Nvidia-all from Frogging Family

This video outlines a detailed walkthrough of troubleshooting and setting up NVIDIA drivers on a Linux system running Wayland, specifically for an NVIDIA graphics card that is around 10 years old. The speaker discusses their experience with NVIDIA DKMS (Dynamic Kernel Module Support) and the challenges they faced while ensuring their older hardware remains supported. Here’s a concise summary:

  1. Introduction: The speaker begins by discussing the challenges of using NVIDIA drivers, particularly for older hardware. They highlight the importance of DKMS for maintaining driver support.
  2. Current NVIDIA Support: They mention using an ArcoLinuxB ISO that is close to release, indicating NVIDIA works with their current hardware setup, emphasizing the significance of having the NVIDIA DKMS.
  3. Driver Selection and Installation: The process involves selecting the GeForce GTX 970 model, finding the right driver version (550.67), and then initiating the build and installation process for the NVIDIA DKMS package.
  4. Building and Monitoring the Installation: The speaker describes the CPU load during the build process, joking about the age of the computer. They then proceed to remove existing NVIDIA drivers and replace them with the newly built version, resolving potential conflicts with existing packages.
  5. Conflict Resolution and Final Steps: The installation process includes handling package conflicts and ensuring compatibility with 32-bit libraries. The speaker advises on the importance of creating a script for the installation process to streamline future setups.
  6. Reboot and Backup: Finally, he recommends rebooting the system and emphasize the importance of backing up data to the cloud for safety. The video concludes with the speaker pausing the recording, hoping for a successful reboot.
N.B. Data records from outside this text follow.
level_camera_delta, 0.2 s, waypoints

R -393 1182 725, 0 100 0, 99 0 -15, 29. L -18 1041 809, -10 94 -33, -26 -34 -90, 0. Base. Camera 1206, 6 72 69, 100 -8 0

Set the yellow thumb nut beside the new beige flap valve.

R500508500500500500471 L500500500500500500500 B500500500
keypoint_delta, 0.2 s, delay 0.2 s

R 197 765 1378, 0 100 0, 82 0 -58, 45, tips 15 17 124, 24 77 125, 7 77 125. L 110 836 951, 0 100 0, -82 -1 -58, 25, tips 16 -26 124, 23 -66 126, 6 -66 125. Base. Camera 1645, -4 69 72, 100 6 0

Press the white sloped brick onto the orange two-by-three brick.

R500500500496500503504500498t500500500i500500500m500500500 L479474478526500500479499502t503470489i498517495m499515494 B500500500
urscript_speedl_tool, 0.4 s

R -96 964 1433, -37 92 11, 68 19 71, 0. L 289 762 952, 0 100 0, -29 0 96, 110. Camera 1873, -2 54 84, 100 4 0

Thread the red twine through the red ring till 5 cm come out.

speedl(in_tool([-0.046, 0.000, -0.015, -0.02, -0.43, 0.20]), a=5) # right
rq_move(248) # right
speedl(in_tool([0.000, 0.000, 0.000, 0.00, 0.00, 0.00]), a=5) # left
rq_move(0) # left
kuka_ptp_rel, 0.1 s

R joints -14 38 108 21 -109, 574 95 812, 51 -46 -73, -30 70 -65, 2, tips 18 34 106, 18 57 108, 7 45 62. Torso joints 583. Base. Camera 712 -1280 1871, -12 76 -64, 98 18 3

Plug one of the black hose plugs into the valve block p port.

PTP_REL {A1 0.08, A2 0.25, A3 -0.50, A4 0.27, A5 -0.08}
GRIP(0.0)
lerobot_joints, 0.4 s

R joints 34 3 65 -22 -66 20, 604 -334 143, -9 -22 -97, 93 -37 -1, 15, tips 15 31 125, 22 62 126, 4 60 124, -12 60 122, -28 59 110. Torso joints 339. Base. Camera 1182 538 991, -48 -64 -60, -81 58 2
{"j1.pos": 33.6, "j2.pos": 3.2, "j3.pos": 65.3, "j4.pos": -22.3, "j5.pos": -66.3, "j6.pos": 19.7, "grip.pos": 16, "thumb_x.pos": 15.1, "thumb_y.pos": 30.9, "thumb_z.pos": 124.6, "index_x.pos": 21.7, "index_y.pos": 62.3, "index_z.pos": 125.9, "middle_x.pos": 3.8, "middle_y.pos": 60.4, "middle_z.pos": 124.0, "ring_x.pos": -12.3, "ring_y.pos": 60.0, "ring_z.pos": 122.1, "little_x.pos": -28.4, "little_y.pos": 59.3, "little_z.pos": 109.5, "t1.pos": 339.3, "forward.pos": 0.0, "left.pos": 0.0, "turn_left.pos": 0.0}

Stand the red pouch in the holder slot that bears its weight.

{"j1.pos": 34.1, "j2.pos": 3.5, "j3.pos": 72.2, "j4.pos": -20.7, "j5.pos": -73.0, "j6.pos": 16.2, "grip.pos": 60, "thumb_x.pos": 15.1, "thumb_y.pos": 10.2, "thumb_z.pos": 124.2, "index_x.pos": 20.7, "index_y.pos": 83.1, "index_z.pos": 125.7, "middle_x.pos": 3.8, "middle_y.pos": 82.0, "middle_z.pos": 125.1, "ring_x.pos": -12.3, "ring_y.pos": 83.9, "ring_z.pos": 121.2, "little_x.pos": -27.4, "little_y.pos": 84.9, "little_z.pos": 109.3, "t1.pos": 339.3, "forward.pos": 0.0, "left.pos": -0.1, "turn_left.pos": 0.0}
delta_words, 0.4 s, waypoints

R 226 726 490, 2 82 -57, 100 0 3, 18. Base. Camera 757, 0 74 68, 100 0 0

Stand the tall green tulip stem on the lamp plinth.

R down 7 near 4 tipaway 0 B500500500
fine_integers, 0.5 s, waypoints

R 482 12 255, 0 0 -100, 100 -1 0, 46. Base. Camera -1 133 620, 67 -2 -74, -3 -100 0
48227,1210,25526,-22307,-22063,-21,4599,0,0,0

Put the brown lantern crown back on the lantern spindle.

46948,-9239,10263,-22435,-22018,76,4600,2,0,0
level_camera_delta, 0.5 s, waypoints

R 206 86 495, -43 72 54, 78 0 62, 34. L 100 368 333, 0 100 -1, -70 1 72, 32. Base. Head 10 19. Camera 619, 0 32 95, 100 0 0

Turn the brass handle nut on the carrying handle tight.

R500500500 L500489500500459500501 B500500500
Throughout the walkthrough, the speaker interjects personal anecdotes and humor, making the technical process more relatable. They also stress the value of community resources, like the ArcoLinux website articles and scripts provided by the Frogging Family, for assisting with driver installation and troubleshooting.

In my latest exploration, I tackled the removal of all NVIDIA-related components to replace them with the newly built NVIDIA DKMS (Dynamic Kernel Module Support) package. Whether this adjustment offers an improvement remains to be seen, necessitating thorough testing over time.

Previously, I engaged with the Frogging Family’s NVIDIA utilities, a method I suggest for those feeling lost in the maze of NVIDIA driver management. This approach involves cloning their repository, building the required software, and removing old DKMS versions in favor of the new DKG. This process, though it might seem daunting at first, is essential for ensuring that your system operates efficiently with NVIDIA hardware.

To evaluate the performance enhancements brought about by these changes, I pondered on methods to test the graphics card’s capabilities. Utilizing tools like Nvidia SMI to monitor usage statistics is straightforward, but for a comprehensive analysis, benchmarking is key. Eventually, I found potential benchmarks like the Blender Benchmark and GPU test, yet a specific test for NVIDIA remained elusive.

Upon further research, I stumbled upon various options, including using GLX gears for a simple performance check. Moreover, I experimented with GLMark 2 and Unigine Heaven, the latter offering a more immersive benchmarking experience, albeit with some installation and navigation challenges due to my system’s age. Despite these hurdles, I achieved significant frames per second, indicating robust performance for my needs.

I must admit, as someone who isn’t a gamer, my demands from a graphics setup are relatively modest. A stable, reliable display from dawn till dusk suffices. Nevertheless, this journey through driver customization and benchmarking has been enlightening. It’s left me with a tailored NVIDIA driver setup, leveraging DKMS to automatically rebuild the driver with kernel updates, ensuring continued functionality without the dread of a black screen.

In conclusion, while this exploration may not revolutionize your approach to NVIDIA driver management, it has enriched my understanding and capabilities. The resulting setup, distinct from the standard ArcoLinux offering, promises to keep my decade-old GTX 970 performing smoothly across kernel updates. This endeavor not only safeguards against potential display issues but also empowers with the knowledge to maintain an aging but capable system.